LodiEye · Explainer

Data Centers, Demystified: A Field Guide for Lodi

The buildings behind the apps you already use every day — and how Google, Amazon, Microsoft, Apple, Meta, and the new wave of AI operators differ from one another.

The invisible buildings behind your phone

When you check Instagram with your morning coffee, ask Siri for tomorrow’s forecast, stream a movie on Netflix tonight, or tap your card at the gas station on Cherokee Lane, something invisible happens. Your phone or the payment terminal sends a message to a building you have never seen, often hundreds or thousands of miles away. A few milliseconds later, that building sends an answer back. The building is a data center, and there are now several thousand of them scattered across the United States.

For most of the internet’s history, those buildings were not something the average user thought about. They worked. They stayed in the background. Recently they have started showing up in local news more often, partly because they consume enormous amounts of electricity and water, and partly because a new category of facility, specifically engineered to train artificial intelligence models, did not really exist five years ago and now does. That category is growing faster than any other type of industrial construction in the country.

This is a field guide to what those buildings actually do, who builds them, and how the major operators differ from one another. It is written for people who use the products coming out of them every day but have not had a reason to think about the buildings themselves.

So what is a data center, exactly?

Strip away the jargon and a data center is a single, purpose-built warehouse for computers. Inside are long rows of metal cabinets, each filled with rack-mounted servers, storage arrays, and networking equipment. Those machines run software that, depending on the operator, might be holding your Netflix watch history, processing the credit card transaction you just ran at Lodi Hardware, training an artificial intelligence model, or simply storing the photos in your iCloud library. The building exists because that hardware needs three things consistently and at industrial scale: electricity to run, cooling to keep it from overheating, and fiber-optic cables to move data in and out.

Three universal constraints follow from those needs. First, power. A medium-sized data center draws tens of megawatts, comparable to a small city; a large hyperscale campus can draw hundreds of megawatts, comparable to an aluminum smelter or a small steel mill. That is why utility capacity and transmission lines drive site selection more than almost anything else. Second, cooling. Most traditional facilities use chilled water and large air-handling units; newer AI-focused buildings increasingly pump liquid coolant directly to the chips, because modern processors run hot enough that air alone cannot keep up. Third, fiber. A data center is only as useful as its connection to the outside world. The best sites sit on multiple long-haul fiber routes with diverse paths to major peering points in the Bay Area and Sacramento.

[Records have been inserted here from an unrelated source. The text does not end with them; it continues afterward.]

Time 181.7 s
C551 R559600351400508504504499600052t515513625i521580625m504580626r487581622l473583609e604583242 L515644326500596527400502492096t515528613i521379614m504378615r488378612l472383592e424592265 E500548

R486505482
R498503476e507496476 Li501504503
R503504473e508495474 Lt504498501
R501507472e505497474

Everything else — tax incentives, labor pools, seismic risk, climate — matters at the margin. Power, cooling, and fiber are the three constraints that decide whether a site is even feasible.

The operators most people have heard of

Most residents who follow technology news have heard the names Google, Amazon, Microsoft, Apple, Meta, and a growing list of AI companies. Those names refer to very different kinds of buildings, built for very different reasons. The simplest way to understand the differences is to look at which apps and services from your daily life come out of each one.

How the categories stack up

The differences between these operators are easier to see side by side. The table below summarizes the practical distinctions, including the rough power footprint each one carries.

Operator Type	Typical Size	Density (kW/rack)	Primary Workload	Job Footprint
Single-Tenant (Apple, Meta)	10–500+ MW	5–80	Own consumer services	Low (100–400 ongoing per campus)
Hyperscale Cloud (AWS, Azure, Google)	50–500 MW per campus	10–25	Cloud services for many customers	Low to moderate (50–200 ongoing per campus)
Retail / Wholesale Colocation	5–200 MW	5–30	Leased to many tenants	Low (20–100 ongoing)
AI / GPU Facility	30–500+ MW	50–120	AI training and inference	Low (20–80 ongoing); higher construction phase
Edge / Modular	0.5–5 MW	5–20	Low-latency local apps	Very low (under 20)

The headline takeaway is that very few data centers create large numbers of permanent jobs. Construction is a different story — building a large facility involves hundreds or even thousands of trade workers for one to three years — but once a data center is operational, it runs with a small team of facilities engineers, security personnel, and remote-hands technicians. The economic value of a data center, where it exists, comes mainly from utility revenue, property taxes, and lease income rather than from headcount.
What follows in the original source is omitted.